The decision between paint and stain on exterior wood is not primarily an aesthetic decision. It is a material decision. Cedar shingle siding should not be painted. It should be stained or left to weather. Clapboard should not be stained. It should be painted. The reasons are rooted in how each material is made, how it moves, and what it is designed to receive.

A semi-transparent oil-based stain on cedar shingle siding produces a surface that reads as wood — the grain and the texture are visible, the color is applied as a tone rather than a coating. The shingles remain individually visible as shingles. Neither a semi-transparent nor a solid-color stain looks like painted siding. Neither is trying to.

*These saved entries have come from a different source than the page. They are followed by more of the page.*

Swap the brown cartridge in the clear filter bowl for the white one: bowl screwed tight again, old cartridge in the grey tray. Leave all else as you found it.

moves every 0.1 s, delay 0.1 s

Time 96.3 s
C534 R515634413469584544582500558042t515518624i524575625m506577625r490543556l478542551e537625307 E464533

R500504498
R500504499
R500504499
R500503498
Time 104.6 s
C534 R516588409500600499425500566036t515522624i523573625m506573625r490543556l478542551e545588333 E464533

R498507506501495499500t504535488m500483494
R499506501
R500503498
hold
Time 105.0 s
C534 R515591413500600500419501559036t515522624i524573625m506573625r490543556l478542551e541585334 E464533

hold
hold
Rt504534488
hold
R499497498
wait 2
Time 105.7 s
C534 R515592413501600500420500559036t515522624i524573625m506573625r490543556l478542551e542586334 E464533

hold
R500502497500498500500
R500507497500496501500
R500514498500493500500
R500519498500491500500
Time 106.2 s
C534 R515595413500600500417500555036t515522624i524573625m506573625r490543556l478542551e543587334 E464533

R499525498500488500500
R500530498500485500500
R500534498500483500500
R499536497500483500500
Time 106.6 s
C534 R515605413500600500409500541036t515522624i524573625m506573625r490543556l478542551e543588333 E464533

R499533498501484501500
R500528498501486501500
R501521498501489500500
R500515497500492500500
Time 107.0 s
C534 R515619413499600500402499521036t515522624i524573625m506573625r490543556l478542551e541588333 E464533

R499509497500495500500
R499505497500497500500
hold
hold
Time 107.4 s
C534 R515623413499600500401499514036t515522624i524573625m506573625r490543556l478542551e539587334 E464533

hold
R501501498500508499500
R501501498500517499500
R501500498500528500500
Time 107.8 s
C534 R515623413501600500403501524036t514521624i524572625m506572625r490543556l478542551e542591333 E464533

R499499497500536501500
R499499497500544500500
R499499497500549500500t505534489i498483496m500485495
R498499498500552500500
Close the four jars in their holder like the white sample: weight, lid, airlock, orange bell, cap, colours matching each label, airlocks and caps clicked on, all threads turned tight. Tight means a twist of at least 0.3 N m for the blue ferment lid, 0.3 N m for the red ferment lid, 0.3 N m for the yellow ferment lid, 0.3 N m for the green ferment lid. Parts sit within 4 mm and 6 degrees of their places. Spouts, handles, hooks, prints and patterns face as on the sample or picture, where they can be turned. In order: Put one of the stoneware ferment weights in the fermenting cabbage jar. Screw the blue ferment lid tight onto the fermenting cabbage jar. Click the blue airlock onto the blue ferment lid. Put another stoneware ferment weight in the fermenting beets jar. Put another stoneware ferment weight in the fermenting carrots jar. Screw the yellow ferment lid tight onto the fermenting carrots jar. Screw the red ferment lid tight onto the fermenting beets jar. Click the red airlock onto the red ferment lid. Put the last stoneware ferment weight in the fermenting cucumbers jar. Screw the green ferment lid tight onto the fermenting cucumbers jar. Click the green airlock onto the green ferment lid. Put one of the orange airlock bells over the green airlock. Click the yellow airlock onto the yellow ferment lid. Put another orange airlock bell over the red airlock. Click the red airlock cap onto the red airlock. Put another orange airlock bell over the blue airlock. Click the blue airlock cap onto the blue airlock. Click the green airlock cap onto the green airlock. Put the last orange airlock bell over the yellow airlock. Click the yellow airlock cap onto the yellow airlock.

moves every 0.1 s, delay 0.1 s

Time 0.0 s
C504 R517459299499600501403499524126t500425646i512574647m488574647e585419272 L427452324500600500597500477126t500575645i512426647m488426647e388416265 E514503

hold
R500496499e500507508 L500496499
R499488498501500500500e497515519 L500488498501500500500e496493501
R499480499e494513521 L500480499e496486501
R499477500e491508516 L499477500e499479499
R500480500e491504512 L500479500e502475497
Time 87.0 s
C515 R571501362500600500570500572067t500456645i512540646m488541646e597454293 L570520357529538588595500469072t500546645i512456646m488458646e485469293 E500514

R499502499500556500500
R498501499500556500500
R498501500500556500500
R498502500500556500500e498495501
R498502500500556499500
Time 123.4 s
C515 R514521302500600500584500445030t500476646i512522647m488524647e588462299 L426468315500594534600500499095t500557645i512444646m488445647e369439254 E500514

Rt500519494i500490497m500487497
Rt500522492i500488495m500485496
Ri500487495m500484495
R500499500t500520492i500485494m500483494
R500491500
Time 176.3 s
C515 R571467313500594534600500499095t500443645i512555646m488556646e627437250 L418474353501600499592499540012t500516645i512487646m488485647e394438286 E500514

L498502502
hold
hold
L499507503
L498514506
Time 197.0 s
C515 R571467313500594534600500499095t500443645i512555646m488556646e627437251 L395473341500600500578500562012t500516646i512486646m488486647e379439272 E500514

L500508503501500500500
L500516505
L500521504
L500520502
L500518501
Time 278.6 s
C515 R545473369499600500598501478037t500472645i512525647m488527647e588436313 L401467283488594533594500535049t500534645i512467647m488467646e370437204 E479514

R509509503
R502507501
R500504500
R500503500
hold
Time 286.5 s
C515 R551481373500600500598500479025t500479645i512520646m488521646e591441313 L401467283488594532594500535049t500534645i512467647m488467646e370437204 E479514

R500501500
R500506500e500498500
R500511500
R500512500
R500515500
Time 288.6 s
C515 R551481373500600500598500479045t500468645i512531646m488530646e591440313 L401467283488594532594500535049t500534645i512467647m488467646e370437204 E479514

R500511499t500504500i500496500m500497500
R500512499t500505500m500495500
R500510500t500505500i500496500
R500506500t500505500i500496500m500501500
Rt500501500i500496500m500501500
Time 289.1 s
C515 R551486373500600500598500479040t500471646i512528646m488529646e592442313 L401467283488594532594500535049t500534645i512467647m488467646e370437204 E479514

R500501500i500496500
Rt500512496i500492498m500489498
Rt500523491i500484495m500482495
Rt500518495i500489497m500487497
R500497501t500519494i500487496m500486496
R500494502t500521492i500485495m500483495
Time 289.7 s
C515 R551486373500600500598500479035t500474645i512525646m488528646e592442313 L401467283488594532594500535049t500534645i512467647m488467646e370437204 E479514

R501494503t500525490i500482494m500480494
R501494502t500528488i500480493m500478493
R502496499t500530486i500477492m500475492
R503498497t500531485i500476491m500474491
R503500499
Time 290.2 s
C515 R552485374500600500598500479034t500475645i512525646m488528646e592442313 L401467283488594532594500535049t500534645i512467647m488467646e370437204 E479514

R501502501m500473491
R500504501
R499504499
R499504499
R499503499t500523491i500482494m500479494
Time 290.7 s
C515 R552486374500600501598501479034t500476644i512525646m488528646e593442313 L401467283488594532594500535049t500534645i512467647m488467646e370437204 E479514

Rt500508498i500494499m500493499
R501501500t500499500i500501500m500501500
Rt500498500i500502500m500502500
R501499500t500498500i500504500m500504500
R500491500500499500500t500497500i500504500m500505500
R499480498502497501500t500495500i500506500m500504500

Exterior wood stains range from water-thin clear penetrating oils through semi-transparent (light pigment, grain fully visible) to semi-solid (moderate pigment, grain partially visible) to solid (full pigment, grain obscured). For cedar shingle siding, semi-transparent or semi-solid oil-based stain is the correct specification. The middle grades — semi-transparent and semi-solid — are the correct range.

Semi-transparent oil-based stain on cedar shingles penetrates the wood rather than forming a film. It cannot peel. When it fails, it fails by wearing away — fading and losing water repellency — rather than by lifting and peeling the way paint does. Recoating is simpler because there is no failing film to remove.

Paint on cedar shingles traps moisture in the shingle because the paint film is relatively impermeable. Cedar shingles move significantly with moisture content changes, and paint applied over them eventually cracks and peels at the joints between shingles. Stain, which penetrates rather than films, accommodates this movement.

From paint dealers. Specify: oil-based, semi-transparent or semi-solid, for cedar shingle siding. Leading products include Cabot Australian Timber Oil and similar penetrating oil-based stains. Color selection should be guided by the weathered cedar palette — grey-green, silver-grey, or driftwood tones are historically correct for coastal and vernacular New England.

The Old Canaan Standard

Semi-transparent or semi-solid oil-based penetrating stain for cedar shingle siding on traditional New England residential buildings. Apply to shingles before installation for full coverage including hidden faces. Recoat every 3 to 7 years depending on exposure. Do not use latex paint or solid latex stain on cedar shingles. The stain wears. It does not peel.